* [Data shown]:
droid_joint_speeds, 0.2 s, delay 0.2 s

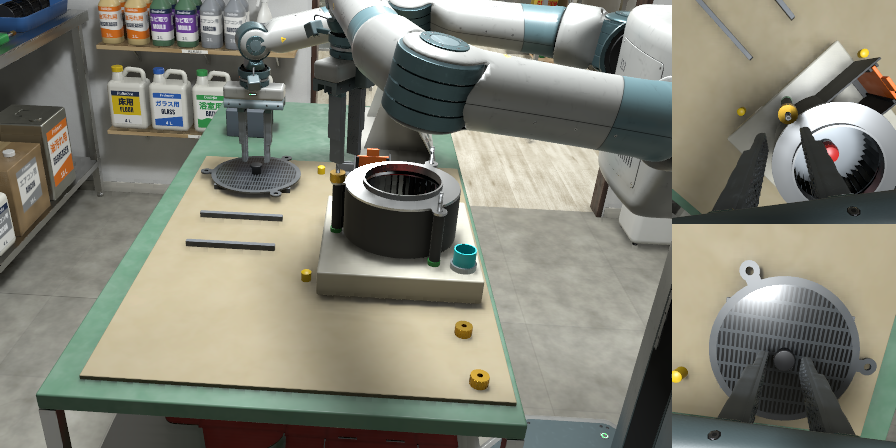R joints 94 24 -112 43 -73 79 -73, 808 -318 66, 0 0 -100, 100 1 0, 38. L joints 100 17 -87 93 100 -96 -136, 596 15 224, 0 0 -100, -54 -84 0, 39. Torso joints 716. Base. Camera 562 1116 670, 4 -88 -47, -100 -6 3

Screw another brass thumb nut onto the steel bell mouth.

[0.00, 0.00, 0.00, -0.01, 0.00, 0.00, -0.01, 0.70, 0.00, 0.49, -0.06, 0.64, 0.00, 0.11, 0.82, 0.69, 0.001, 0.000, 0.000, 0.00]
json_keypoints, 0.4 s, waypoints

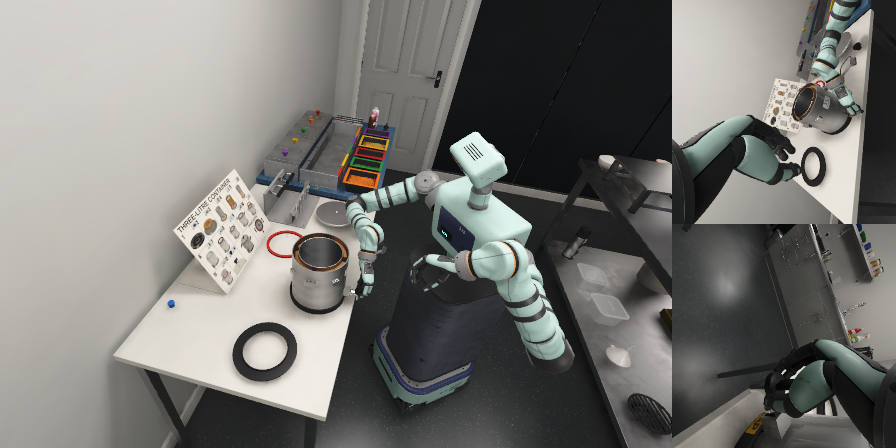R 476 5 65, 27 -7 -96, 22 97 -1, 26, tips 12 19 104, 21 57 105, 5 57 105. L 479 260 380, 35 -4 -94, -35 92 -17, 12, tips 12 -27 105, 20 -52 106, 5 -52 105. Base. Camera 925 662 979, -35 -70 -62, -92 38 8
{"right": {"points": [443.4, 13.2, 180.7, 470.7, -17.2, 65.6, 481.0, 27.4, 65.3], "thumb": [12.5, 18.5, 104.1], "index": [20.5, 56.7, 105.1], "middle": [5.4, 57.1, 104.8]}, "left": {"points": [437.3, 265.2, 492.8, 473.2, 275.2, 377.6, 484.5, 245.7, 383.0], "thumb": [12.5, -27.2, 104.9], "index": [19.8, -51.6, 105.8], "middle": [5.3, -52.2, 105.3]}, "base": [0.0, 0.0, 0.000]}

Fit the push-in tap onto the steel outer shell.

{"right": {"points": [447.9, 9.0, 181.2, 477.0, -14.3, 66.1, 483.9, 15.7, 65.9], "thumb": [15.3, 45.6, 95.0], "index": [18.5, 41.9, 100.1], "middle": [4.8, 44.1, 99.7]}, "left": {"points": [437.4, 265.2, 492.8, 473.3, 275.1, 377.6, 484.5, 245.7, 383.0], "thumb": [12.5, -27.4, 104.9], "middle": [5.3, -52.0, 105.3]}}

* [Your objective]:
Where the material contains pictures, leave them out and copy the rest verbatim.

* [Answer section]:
droid_joint_speeds, 0.2 s, delay 0.2 s

R joints 94 24 -112 43 -73 79 -73, 808 -318 66, 0 0 -100, 100 1 0, 38. L joints 100 17 -87 93 100 -96 -136, 596 15 224, 0 0 -100, -54 -84 0, 39. Torso joints 716. Base. Camera 562 1116 670, 4 -88 -47, -100 -6 3

Screw another brass thumb nut onto the steel bell mouth.

[0.00, 0.00, 0.00, -0.01, 0.00, 0.00, -0.01, 0.70, 0.00, 0.49, -0.06, 0.64, 0.00, 0.11, 0.82, 0.69, 0.001, 0.000, 0.000, 0.00]
json_keypoints, 0.4 s, waypoints

R 476 5 65, 27 -7 -96, 22 97 -1, 26, tips 12 19 104, 21 57 105, 5 57 105. L 479 260 380, 35 -4 -94, -35 92 -17, 12, tips 12 -27 105, 20 -52 106, 5 -52 105. Base. Camera 925 662 979, -35 -70 -62, -92 38 8
{"right": {"points": [443.4, 13.2, 180.7, 470.7, -17.2, 65.6, 481.0, 27.4, 65.3], "thumb": [12.5, 18.5, 104.1], "index": [20.5, 56.7, 105.1], "middle": [5.4, 57.1, 104.8]}, "left": {"points": [437.3, 265.2, 492.8, 473.2, 275.2, 377.6, 484.5, 245.7, 383.0], "thumb": [12.5, -27.2, 104.9], "index": [19.8, -51.6, 105.8], "middle": [5.3, -52.2, 105.3]}, "base": [0.0, 0.0, 0.000]}

Fit the push-in tap onto the steel outer shell.

{"right": {"points": [447.9, 9.0, 181.2, 477.0, -14.3, 66.1, 483.9, 15.7, 65.9], "thumb": [15.3, 45.6, 95.0], "index": [18.5, 41.9, 100.1], "middle": [4.8, 44.1, 99.7]}, "left": {"points": [437.4, 265.2, 492.8, 473.3, 275.1, 377.6, 484.5, 245.7, 383.0], "thumb": [12.5, -27.4, 104.9], "middle": [5.3, -52.0, 105.3]}}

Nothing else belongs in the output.